The paradox of success

The most common way for startups to create technical debt is ironically the very thing that makes them succeed: A validated idea. You build things and test them out. Most ideas don’t stick. You move on. Until suddenly you have something that people really want and things spin out of control. That hacked together throwaway prototype is so sticky you can’t afford to lose your momentum. There is no time to rebuild it. You build upon it. That’s your first piece of technical debt – your prototype turned MVP.

The right kind of technical debt

The successful prototype sounds much like a eulogy of failed startups but it doesn’t have to be. Up to this point your technical debt is manageable and it’s enabling you to stay in business. You have turned your throwaway prototype into a bridge loan to get to the next milestone. You can use it to close the next funding round or spend money on customer acquisition to grab a foothold in the market.

Paying the interest on your technical debt

If you keep funding your success with debt it will catch up to you once one of two things happen. Either your growth will slow down or your technical debt has accumulated and development slows down. Both lead to you struggling to pay the interest on your debt. So it’s vital so reduce your technical debt before it spirals out of control. Here is a strategy to do exactly that.

Balancing the short term with the long term

When you build out your product you will come across technical debt. At this point don’t work around it but work through the technical debt. You need to understand the risk your technical debt carries and not get lost in the short term opportunities ahead. As a lead engineer or CTO it’s your responsibility to advocate maintenance work as a Must have, not a nice to have.

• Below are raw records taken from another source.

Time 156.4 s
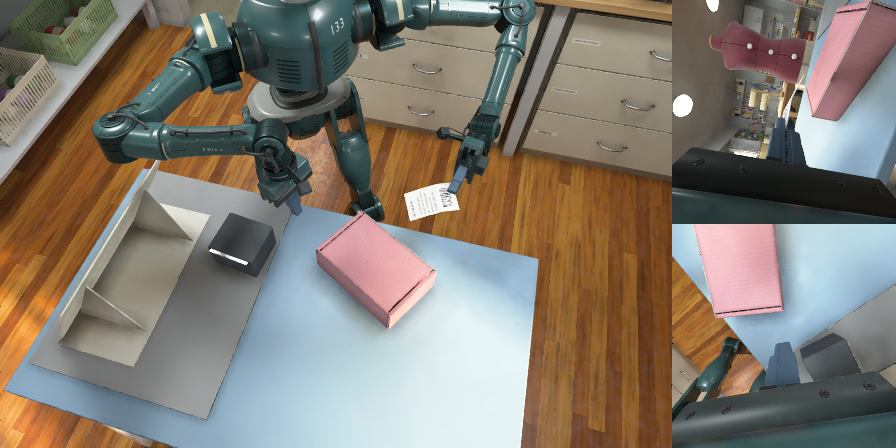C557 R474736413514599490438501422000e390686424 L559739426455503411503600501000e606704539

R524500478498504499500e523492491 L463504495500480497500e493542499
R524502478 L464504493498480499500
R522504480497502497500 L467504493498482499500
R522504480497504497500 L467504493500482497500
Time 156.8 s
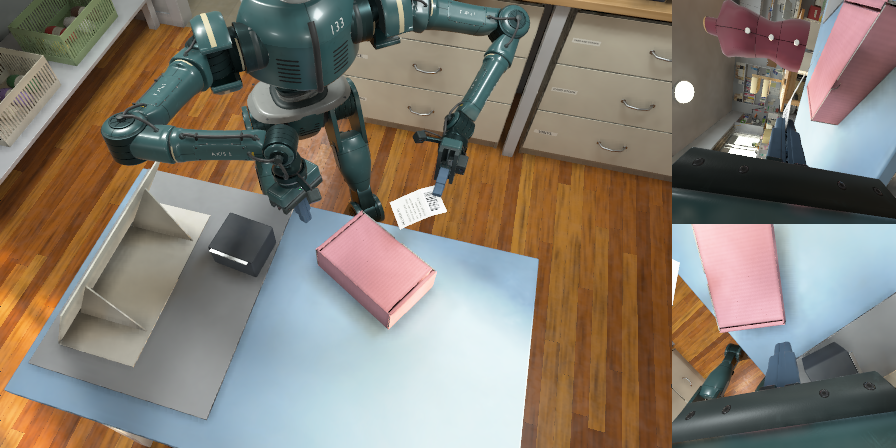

Unfortunately this ties the faith of your startup’s technical debt to one single person – you. To mitigate this we can try to bake it into the organisation’s behaviour by designing a process which balances the short term and long term thinking.

Manage technical debt through your product

When you build something new you should commit to do two things with it: Either you remove the feature if it does not bring in the expected results or you iterate on it. Axe any code before it turns into a liability or grant yourself the time to fix it and redo it properly. This strategy is effective because when you build a new feature you know the least about it, so even if you tried you probably couldn’t build it completely right. But once you’ve released it you have learned a lot more which will help greatly paying back that technical debt.

With this commitment the burden of fixing technical debt is not solely on you anymore. The product side is now your party in crime. However, in an early startup that probably just means two people instead of one. Once your organisation grows you need to ensure this attitude survives.

Culture can beat technical debt

When your company grows you want to fight technical debt before it gets out of control. Unfortunately the rapidly changing structures in a fast growing startup are a great breeding ground for technical debt.

You can try to establish specific roles like architects and lead engineers and processes like code reviews to fight your technical debt. But an engineer can’t manage technical debt unless the organisation enables them to. You need to create a culture which balances the short term with the long term thinking. A culture where engineers can take pride in their craft and not have to be the bad guys who say No all the time. Here are some hints how such a culture could look like.

Do less but do it well

Instead of getting trapped in a fear driven culture focus on your strengths. What makes your startup stand out from the competitors? Hone that skill. This is important to cut out distractions. It also keeps the technical debt at bay because you’re not racing from one feature to the next.

Celebrate your engineering

What your startup celebrates and rewards is what it creates more of. So if you only celebrate sale numbers and growth rates but none of your engineering accomplishments you end up with stunted engineering. So celebrate the engineering solutions and put the engineers in the spotlight. They are behind the scenes of product too often.

Hire the best and train them

Your technical debt is rarely caused by just bad engineering. But it can be part of the problem. Great engineers can avoid many forms of careless technical debt. You should leverage their skills to keep the growth of your technical debt in check. We all want to hire the best engineers. That’s easier said than done. But you can work with what you already have. Invest in training your engineers the best you can. This not only avoids technical debt but greatly improves the satisfaction of your engineers and their retention.

What makes startups successful is often the root of their technical debt. If your startup struggles with technical debt it’s important to note that this is neither a death sentence nor something to be ignored. Use it wisely and give your organisation room to tackle it so your startup can continue to thrive.